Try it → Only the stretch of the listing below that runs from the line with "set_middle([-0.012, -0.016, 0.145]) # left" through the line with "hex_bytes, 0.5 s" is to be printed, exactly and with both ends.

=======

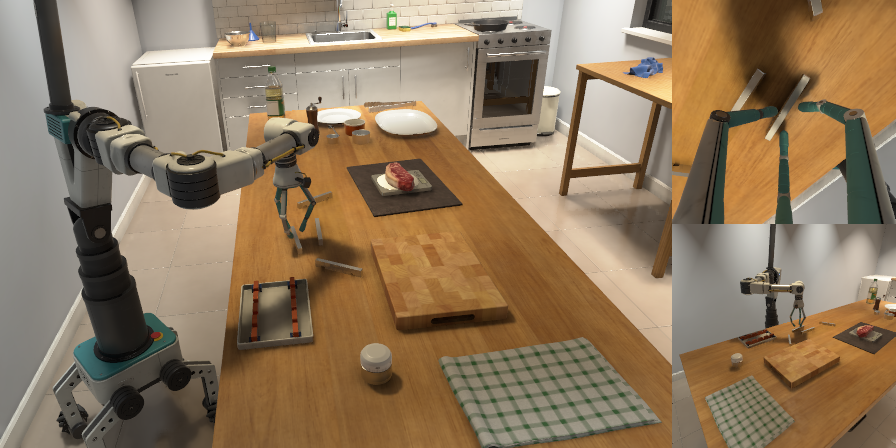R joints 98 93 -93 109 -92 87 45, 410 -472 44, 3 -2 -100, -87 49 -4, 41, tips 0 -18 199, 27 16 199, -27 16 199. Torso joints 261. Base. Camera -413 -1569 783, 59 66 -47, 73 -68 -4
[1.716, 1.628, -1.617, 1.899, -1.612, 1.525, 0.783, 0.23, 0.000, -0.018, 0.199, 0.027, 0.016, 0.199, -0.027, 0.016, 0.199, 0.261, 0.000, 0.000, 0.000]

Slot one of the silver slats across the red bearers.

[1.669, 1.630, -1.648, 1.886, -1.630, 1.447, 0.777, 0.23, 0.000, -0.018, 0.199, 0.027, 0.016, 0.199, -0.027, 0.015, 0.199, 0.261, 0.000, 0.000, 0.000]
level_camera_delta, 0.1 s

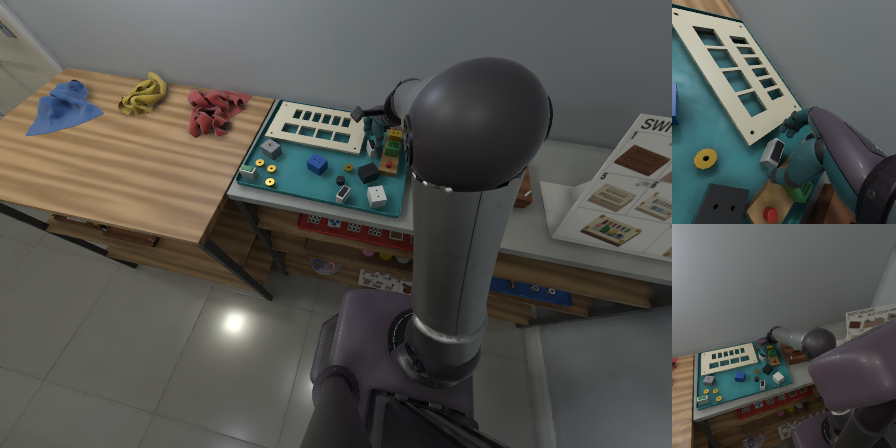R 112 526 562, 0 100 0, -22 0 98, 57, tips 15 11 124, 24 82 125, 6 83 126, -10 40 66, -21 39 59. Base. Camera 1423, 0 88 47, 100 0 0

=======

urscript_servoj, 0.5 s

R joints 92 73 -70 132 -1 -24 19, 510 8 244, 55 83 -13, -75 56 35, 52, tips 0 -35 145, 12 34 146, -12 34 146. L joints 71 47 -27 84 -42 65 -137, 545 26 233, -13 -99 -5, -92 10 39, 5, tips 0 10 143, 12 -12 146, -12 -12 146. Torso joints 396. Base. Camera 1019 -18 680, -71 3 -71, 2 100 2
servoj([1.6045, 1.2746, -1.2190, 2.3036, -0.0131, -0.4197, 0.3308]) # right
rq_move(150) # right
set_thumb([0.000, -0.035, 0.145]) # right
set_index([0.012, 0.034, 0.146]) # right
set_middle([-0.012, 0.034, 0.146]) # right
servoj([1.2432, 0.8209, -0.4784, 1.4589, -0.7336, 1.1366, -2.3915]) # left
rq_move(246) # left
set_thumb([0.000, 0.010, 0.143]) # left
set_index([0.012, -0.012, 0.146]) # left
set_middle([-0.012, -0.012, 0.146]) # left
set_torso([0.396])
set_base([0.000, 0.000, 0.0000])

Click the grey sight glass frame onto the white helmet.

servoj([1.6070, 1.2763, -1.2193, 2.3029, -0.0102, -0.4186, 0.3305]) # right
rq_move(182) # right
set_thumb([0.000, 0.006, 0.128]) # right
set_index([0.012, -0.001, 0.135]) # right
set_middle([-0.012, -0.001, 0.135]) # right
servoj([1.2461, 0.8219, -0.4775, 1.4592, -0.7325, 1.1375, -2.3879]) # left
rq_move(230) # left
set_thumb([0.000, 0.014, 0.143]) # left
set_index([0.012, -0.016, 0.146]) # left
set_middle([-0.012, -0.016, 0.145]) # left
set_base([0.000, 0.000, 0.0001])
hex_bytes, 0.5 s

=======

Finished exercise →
set_middle([-0.012, -0.016, 0.145]) # left
set_base([0.000, 0.000, 0.0001])
hex_bytes, 0.5 s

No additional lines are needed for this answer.